Remix.run Logo
tptacek 3 hours ago

There are other models. Eschew the sandbox. Give the agent a computer, with all the trimmings, but keep that computer segregated from sensitive resources. Tokens are a solved problem: tokenize them[1] or do something equivalent with a proxy. The same thing goes for secrets.

A lot of this post presents false dichotomies. It assumes the existence of a sandbox that is by definition ephemeral or "cattle-like". Why? There are reasons to do that and reasons not to do that. You can have a durable computer with a network identity and full connectivity, and you can have that computer spin down and stop billing when not in use.

There are a zillion different shapes for addressing these problems, and I'm twitchy because I think people are super path-dependent right now, and it's causing them to miss a lot of valuable options.

[1]: https://fly.io/blog/tokenized-tokens/ (I work at Fly.io but the thing this post talks about is open source).

nvader 3 hours ago | parent | next [-]

I'm also very excited by the different shapes for solving problems in this space. A little worried that the path dependence is ACTUALLY a bit warranted since "popular harness engineering is just claude-wrapping" is a bit of a self-fulfilling prophecy today.

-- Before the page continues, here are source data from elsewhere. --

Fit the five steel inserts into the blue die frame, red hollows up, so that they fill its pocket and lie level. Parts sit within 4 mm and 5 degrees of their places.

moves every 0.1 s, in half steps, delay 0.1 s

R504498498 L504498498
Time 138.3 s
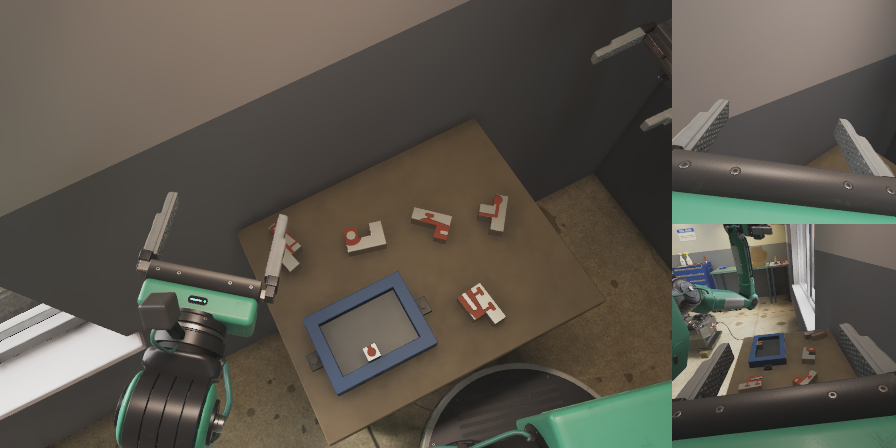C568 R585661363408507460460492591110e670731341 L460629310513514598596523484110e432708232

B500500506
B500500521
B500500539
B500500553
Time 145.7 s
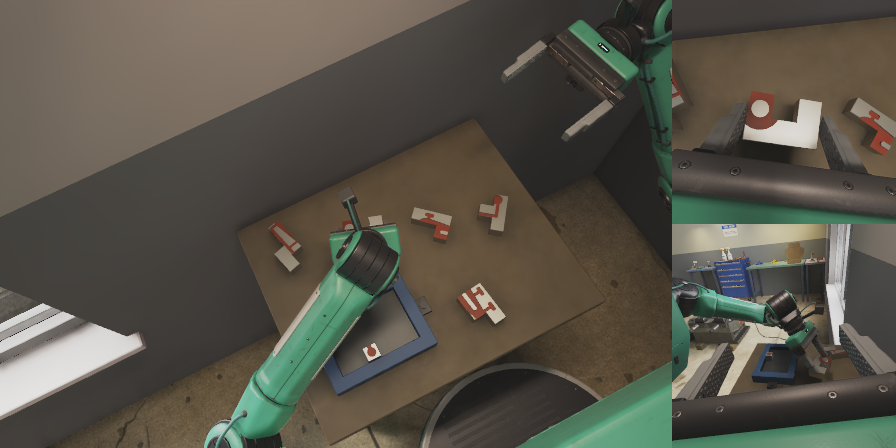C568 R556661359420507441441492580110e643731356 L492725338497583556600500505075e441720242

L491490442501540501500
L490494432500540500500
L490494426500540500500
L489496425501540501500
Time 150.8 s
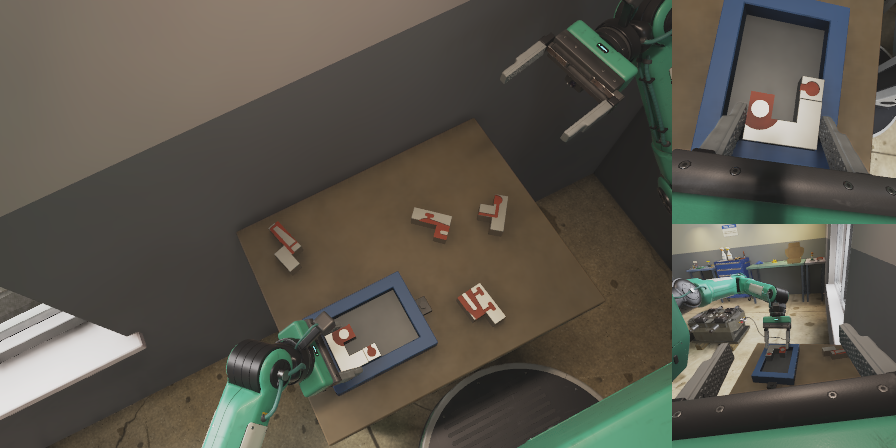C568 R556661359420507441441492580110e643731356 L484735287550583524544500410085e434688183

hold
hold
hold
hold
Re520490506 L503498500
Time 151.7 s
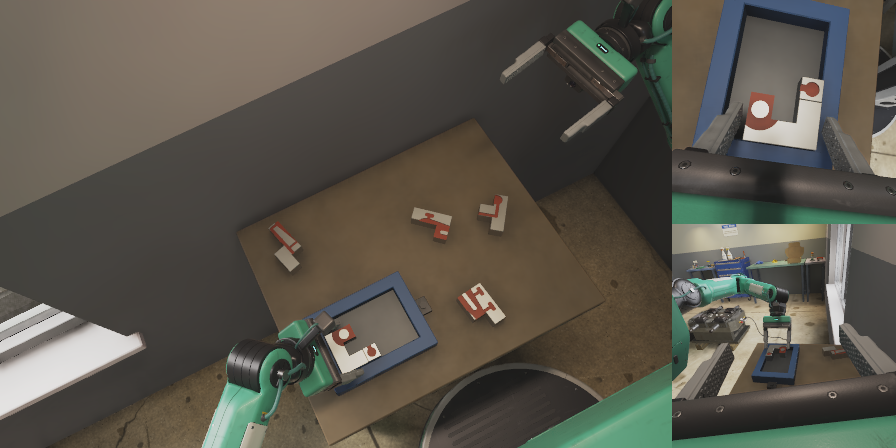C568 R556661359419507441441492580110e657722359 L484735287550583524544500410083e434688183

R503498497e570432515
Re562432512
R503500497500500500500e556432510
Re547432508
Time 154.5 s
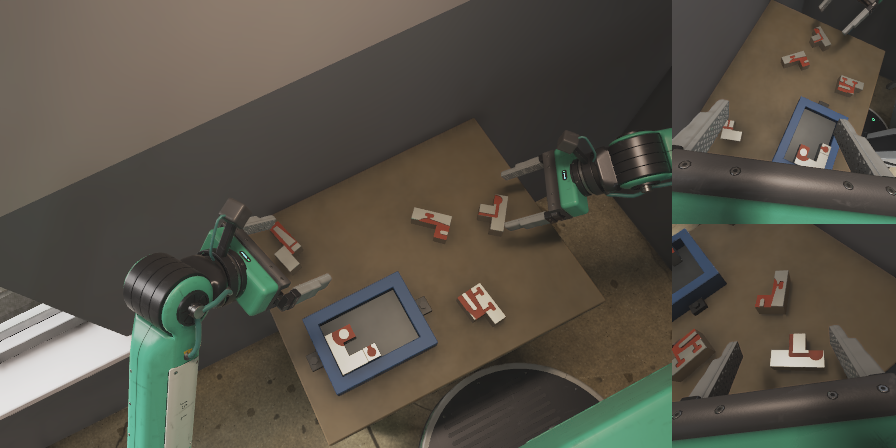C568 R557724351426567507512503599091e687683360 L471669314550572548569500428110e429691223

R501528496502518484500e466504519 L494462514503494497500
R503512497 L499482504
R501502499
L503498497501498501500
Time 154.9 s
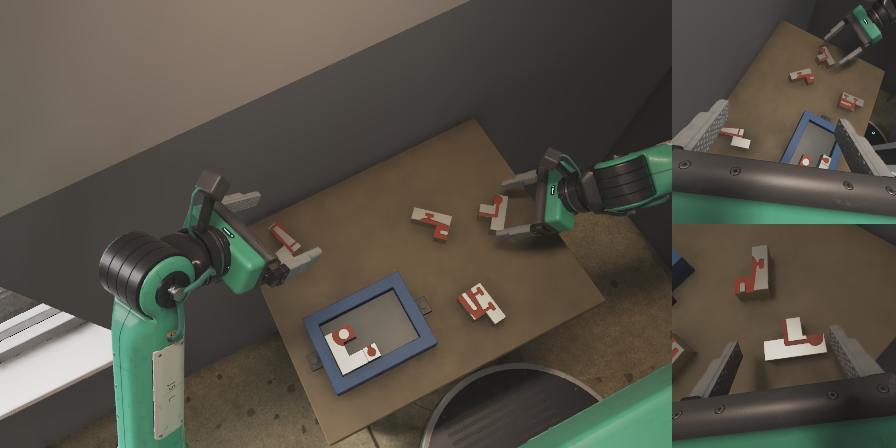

I've heard many claims that because LLMs are tuned to specific harnesses, we should expect worse performance with novel architectures. That seems to make people reluctant to try to put effort into inventing them.

aluzzardi 2 hours ago | parent [-]

Author here.

I’m worried about the same (models tuned for specific harnesses).

We actually work around that by respecting the “contract”. For instance, our harness’ Bash signature is exactly the same as Claude’s. We do our sandboxing stuff and respond using the same format.

In the “eyes” of the model there’s no difference between what Claude does and what we do (even though the implementation is completely different).

We basically use Claude’s tools as API contract

aluzzardi 2 hours ago | parent | prev | next [-]

Author here.

This is an interesting and novel field, so I’m not pretending I know the answers, but this is what worked for us :)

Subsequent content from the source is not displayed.